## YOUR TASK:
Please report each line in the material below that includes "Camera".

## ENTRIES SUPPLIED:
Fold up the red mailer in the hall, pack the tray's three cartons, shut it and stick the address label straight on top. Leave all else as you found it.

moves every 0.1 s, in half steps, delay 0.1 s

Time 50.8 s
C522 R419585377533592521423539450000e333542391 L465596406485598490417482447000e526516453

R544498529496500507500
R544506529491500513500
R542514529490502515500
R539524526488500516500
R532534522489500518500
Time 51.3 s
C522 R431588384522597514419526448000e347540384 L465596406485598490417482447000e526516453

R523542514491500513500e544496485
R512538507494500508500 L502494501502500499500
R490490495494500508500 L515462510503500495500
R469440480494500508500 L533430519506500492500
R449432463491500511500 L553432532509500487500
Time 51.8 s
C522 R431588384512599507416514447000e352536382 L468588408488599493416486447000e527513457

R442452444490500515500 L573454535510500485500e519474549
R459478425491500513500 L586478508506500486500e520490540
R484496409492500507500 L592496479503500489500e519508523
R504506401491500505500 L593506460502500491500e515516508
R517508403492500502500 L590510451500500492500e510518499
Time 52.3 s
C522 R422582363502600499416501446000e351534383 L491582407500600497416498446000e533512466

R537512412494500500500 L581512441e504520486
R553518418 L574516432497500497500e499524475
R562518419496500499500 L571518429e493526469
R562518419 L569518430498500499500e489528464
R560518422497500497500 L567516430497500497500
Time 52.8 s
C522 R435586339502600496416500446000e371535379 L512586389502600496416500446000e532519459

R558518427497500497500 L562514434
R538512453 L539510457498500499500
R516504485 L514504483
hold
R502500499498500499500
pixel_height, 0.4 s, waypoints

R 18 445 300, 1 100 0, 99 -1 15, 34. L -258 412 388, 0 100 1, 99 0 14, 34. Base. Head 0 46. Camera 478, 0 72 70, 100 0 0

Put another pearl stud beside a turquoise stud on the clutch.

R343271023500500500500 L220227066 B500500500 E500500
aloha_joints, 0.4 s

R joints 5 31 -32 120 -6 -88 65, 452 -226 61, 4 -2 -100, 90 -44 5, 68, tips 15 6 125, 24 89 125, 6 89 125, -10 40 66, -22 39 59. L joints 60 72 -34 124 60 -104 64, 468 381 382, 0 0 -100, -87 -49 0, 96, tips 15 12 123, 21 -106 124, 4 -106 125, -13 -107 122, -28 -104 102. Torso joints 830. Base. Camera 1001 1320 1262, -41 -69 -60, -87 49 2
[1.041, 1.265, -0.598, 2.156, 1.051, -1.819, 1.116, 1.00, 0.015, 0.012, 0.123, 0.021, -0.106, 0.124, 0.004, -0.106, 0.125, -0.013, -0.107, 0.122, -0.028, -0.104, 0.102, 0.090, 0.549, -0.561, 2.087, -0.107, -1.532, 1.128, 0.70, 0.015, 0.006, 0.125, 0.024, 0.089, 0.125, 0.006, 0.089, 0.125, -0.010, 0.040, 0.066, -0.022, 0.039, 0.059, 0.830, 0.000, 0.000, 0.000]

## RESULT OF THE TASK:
R 18 445 300, 1 100 0, 99 -1 15, 34. L -258 412 388, 0 100 1, 99 0 14, 34. Base. Head 0 46. Camera 478, 0 72 70, 100 0 0
R joints 5 31 -32 120 -6 -88 65, 452 -226 61, 4 -2 -100, 90 -44 5, 68, tips 15 6 125, 24 89 125, 6 89 125, -10 40 66, -22 39 59. L joints 60 72 -34 124 60 -104 64, 468 381 382, 0 0 -100, -87 -49 0, 96, tips 15 12 123, 21 -106 124, 4 -106 125, -13 -107 122, -28 -104 102. Torso joints 830. Base. Camera 1001 1320 1262, -41 -69 -60, -87 49 2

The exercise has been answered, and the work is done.